JWST may have found the first evidence of “dark stars.”

The bright galaxies that the JWST unexpectedly discovered shortly after the Big Bang may not be powered by hydrogen mergers, as stars are today, but by concentrations of dark matter, physicists have suggested. These “dark stars” are said to have masses a million times that of the Sun. Don’t let the name fool you though – astronomers believe such stars would also be more than a billion times as bright as the Sun, which explains why we can see them from such great distances.

Since we don’t know what dark matter is made of, any reference to its ability to power light sources is highly speculative. Still, some of the very early galaxies discovered by JWST are difficult to explain, opening up space for ideas previously thought to be edge galaxies.

In a new paperR, Three physicists from Colgate University show how their idea of ​​”dark stars” could explain some of the anomalies in the JWST observations.

The fact that light is not infinitely fast means that in order to see anything you have to look back in time. The JWST has seen galaxies more distant than anything before, and therefore looks further back in time, almost to the Big Bang itself. These earliest galaxies appear to be more evolved than conventional physics has predicted in the limited time available would consider possible. Most physicists believe that this paradox can be solved with relatively minor changes to existing models of the Universe, but some are exploring more radical options.

The researchers suspect that the first stars formed mostly from hydrogen and helium, like those in our own galaxy, but that concentrations of dark matter provided a source of energy for their heating, which happened faster than fusion took off. So-called galaxies are rather individual stars that achieve galactic brightness in this way. At that distance, they argue, the JWST lacks the angular resolution to determine whether it’s seeing a point source or a more widespread galaxy.

According to the authors, dark stars are so large that if they were replaced, their surface would be outside of Saturn’s orbit.
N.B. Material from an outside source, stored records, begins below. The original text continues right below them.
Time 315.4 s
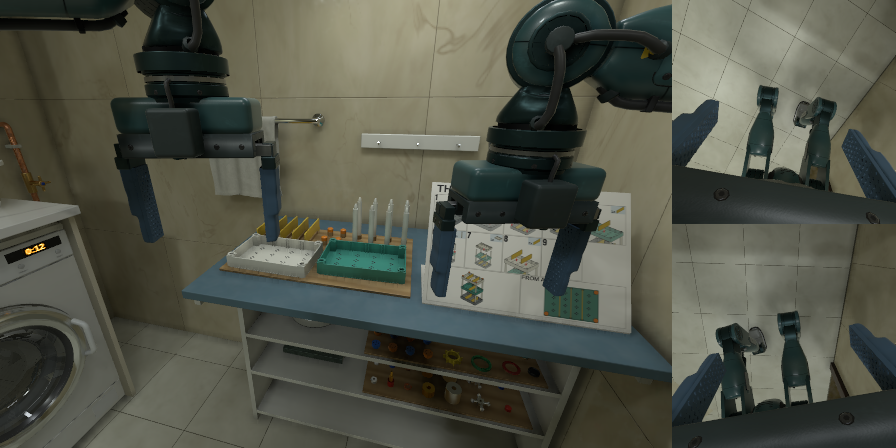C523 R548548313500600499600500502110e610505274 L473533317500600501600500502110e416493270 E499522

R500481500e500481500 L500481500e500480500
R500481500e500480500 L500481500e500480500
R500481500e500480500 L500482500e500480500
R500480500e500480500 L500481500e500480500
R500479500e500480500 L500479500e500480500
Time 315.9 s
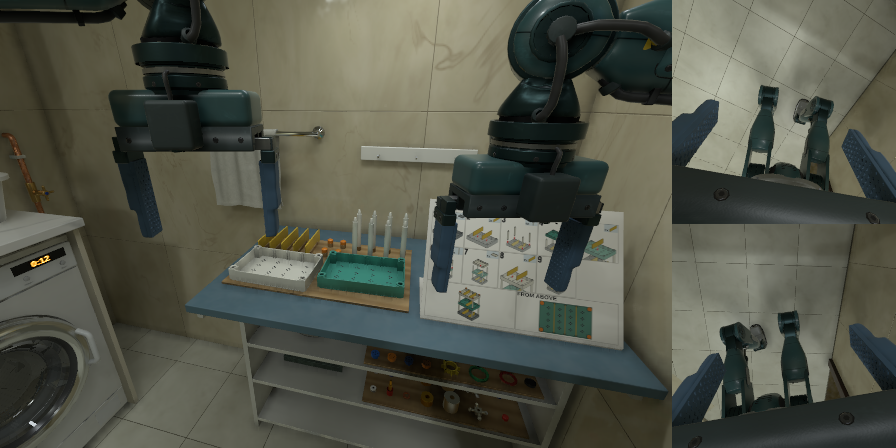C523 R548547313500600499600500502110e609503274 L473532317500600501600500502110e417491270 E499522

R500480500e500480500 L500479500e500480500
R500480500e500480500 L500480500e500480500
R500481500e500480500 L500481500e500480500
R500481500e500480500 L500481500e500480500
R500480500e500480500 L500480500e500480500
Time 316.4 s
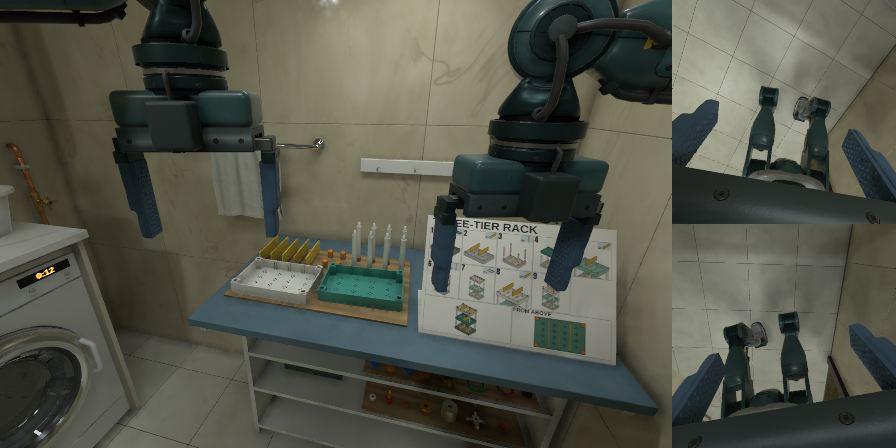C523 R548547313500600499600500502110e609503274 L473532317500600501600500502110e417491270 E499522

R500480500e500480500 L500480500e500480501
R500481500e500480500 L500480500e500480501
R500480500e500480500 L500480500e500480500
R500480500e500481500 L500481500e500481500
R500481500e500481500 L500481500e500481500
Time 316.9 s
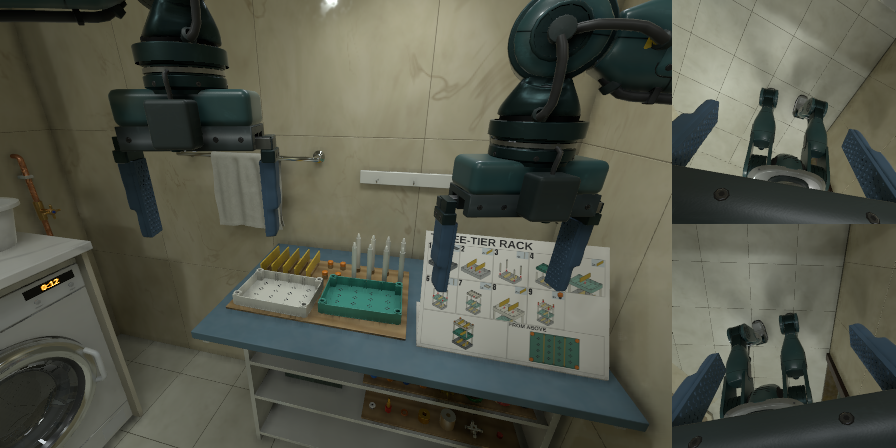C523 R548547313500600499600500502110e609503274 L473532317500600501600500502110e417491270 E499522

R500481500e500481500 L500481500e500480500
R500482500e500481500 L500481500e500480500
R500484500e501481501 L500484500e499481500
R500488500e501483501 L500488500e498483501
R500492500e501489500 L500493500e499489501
Even given their enormous mass, fusion could not be sustained over such a large area. Instead, dark matter particles annihilate themselves, releasing enough energy to heat the surface to 10,000K (similar to Sirius), producing a staggering amount of light.

Such an energy release cannot be sustained for long. The authors believe that when dark stars run out of dark matter to fuel themselves, they collapse into black holes, providing the seeds for the supermassive black holes (SMBH) found at the core of galaxies. The presence of such evolved SMBHs powering quasars in the early Universe is another problem that physicists struggle to explain.
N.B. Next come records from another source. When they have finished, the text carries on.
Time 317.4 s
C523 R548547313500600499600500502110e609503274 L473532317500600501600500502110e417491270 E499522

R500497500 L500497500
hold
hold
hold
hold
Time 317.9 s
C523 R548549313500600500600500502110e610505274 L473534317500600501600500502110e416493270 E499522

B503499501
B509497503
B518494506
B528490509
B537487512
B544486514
Although dark stars could solve some of the cosmological problems brought to light by the JWST, we do not know if dark matter particles are their own antiparticles and therefore can annihilate as the authors suggest. Would stars of this kind be stable even if they could? Were hydrogen and helium sufficiently concentrated in the early Universe to produce objects of the magnitude this proposal calls for? Modeling may suggest that the ideas are plausible, but we don’t yet have evidence that this is real.

In addition, the work acknowledges that one of the four early universe objects whose spectra passed an initial fitness test may not fit the Dark Star model. If this object, JADES-GS-z10-0, is anything more conventional than a Dark Star, critics might remark, the other three might be, too.

However, the paper is more than speculative. The authors suggest that if the other three objects in question are Dark Stars, their spectra should show prominent helium lines, particularly an absorption line at 1640 Angstroms, where a galaxy of ordinary stars would have emission lines. So far, the JWST has not investigated the three in enough detail to resolve the matter. The authors want to change that.

The paper was published in Proceedings of the National Academies of Science.